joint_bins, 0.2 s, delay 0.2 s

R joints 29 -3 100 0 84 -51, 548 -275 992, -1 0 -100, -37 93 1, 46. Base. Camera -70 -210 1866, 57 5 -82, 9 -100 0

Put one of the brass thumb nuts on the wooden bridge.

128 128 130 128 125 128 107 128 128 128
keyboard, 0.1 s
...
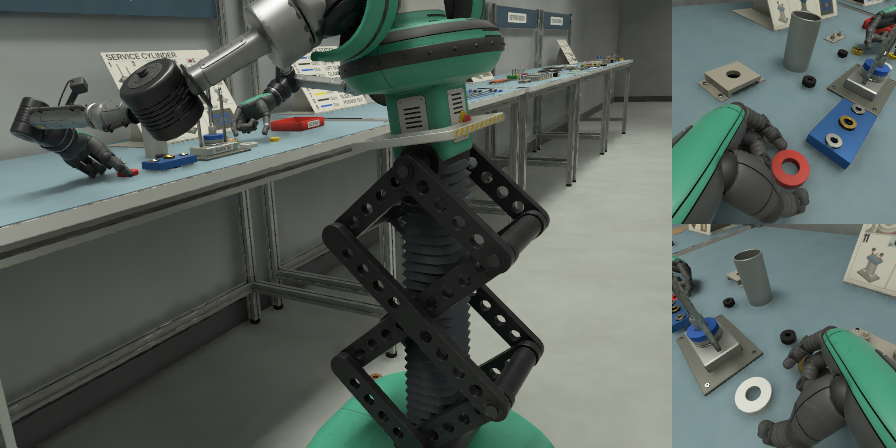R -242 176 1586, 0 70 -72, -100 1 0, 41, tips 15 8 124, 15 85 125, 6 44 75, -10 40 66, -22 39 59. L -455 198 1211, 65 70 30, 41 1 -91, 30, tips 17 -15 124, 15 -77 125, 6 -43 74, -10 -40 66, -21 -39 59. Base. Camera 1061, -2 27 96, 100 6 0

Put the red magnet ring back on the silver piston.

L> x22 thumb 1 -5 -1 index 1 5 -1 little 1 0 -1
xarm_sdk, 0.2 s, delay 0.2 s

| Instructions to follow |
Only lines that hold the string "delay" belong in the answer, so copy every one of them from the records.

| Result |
joint_bins, 0.2 s, delay 0.2 s
xarm_sdk, 0.2 s, delay 0.2 s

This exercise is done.